My sister tells me there are three different parts of my history: the part that was my life, the part that we shared, and the things I did because I was with Ex-Husband.  And maybe that’s how I have to tackle the stuff.  Warhammer can go because it makes me irrationally angry and I don’t need to go back to something which makes me throw strops to rival Big Girl’s tantrums.  Dungeons and Dragons I’ll keep because perhaps I’ll go back to it.  Magic, I can keep the decks I love and pass on the rest.  The people: I know, it’s only Facebook.  I’ll hide them, and maybe put them on restricted profiles, and perhaps one day they’ll just be gone.  And the photographs? Well, I’ve already started, because apparently my phone doesn’t have room for much more than 2000 pictures of my children, so I’m making some space. Ex-Husband stays in some pictures, but I’m enjoying being able to delete him in others, and knowing it’s an indicator that I’m moving on.


I don’t even know what day it is any more.

My newspaper was not delivered this morning.  Every Saturday I have the Guardian delivered, and proceed to read about a third of it, usually not including the actual news.  By the time Ex-Husband arrived at 10 am, and my Guardian still hadn’t, I was feeling quite irritated.  I would have to walk down to the newsagents to collect it, and they might have run out, and then they would say they would take it off my bill, but I’m never sure they actually do, and last time I went to complain because the magazine was missing, they laughed at me.  I’m glad, therefore, that I realised, before I left to complain, that the reason my Saturday Guardian didn’t arrive is that today is Tuesday.  It feels like a Saturday because it’s usually a Saturday when Ex-Husband picks the girls up from home.  I hope I remember tomorrow that it’s Wednesday and go to work.
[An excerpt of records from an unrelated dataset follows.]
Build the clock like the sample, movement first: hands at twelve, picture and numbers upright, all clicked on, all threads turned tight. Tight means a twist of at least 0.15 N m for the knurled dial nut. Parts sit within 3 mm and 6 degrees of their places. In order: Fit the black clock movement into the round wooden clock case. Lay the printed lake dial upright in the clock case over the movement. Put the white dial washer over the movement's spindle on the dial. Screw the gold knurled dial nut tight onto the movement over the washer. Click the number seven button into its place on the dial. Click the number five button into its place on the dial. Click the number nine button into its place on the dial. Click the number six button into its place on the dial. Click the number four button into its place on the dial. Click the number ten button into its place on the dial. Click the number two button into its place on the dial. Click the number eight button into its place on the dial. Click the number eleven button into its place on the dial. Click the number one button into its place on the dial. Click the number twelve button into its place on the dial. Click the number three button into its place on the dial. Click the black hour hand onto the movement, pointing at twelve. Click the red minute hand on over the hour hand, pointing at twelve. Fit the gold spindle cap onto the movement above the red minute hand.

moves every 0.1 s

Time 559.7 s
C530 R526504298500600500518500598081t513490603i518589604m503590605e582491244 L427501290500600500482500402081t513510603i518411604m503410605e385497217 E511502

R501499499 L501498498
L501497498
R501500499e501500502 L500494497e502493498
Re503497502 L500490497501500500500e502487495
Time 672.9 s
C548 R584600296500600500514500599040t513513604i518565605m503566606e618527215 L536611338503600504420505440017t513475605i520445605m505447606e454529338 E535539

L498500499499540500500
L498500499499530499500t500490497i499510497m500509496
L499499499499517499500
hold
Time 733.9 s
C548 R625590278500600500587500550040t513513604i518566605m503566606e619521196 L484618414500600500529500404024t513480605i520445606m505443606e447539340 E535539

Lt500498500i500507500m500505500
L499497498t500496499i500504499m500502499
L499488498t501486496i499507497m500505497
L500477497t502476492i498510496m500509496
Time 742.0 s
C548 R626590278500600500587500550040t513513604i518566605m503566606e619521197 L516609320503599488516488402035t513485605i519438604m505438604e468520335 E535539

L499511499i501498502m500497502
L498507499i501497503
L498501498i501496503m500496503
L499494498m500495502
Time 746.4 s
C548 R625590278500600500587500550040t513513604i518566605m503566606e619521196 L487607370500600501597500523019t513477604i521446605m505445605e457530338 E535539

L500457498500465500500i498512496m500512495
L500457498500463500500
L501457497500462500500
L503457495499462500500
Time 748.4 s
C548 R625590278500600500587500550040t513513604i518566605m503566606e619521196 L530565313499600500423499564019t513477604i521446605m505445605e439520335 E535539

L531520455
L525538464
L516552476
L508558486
My children’s access arrangements baffle me.  On Friday I went to nursery to collect Big Girl and Small Girl, and they weren’t there.  Of course, I panicked, that dull fear that rushes through me when my children are not where I expect them to be and I imagine a life without them in it.  Not that Ex-Husband would ever run away with them.  Just like he would never have left me with no warning that there was anything wrong.  And then the irritation, as the nursery staff explained that Ex-Husband had told them the day before that they would not be in because it was his day off.  And then annoyance, scrolling back through texts as I pushed an empty pushchair home, realising that we had arranged that he would drop them at home, and that I had forgotten this.  At least nursery think he is an inconsiderate arse rather than thinking I am an incompetent parent.  I probably won’t put them right on this matter.

Ex-Husband gets his random shifts about three weeks in advance, tells me when he is free to have the girls, and then we negotiate over when they will see him.  This is often quite stressful because there is no trust on either side, no shared understanding of the girls’ needs from access and very different priorities and perspectives.  And so I am living with one set of confusing and irregular access arrangements and negotiating a completely different set of arrangements a month ahead, often on little sleep and while trying to do a stressful job and look after two small and demanding children.  So yes, I get confused.

Ex-Husband’s training course comes to an end in a couple of months and then he will be onto random shifts until he gets a fixed shift-pattern.  I am hoping this will happen sooner rather than later so we can have one big discussion about access and then I will be able to plan ahead for nursery, and for the girls, and for my social life.  And so Ex-Husband and I will have less to discuss and less to argue about and more reason to move on and move apart.  And so I, hopefully, will only go to nursery when my children are actually there.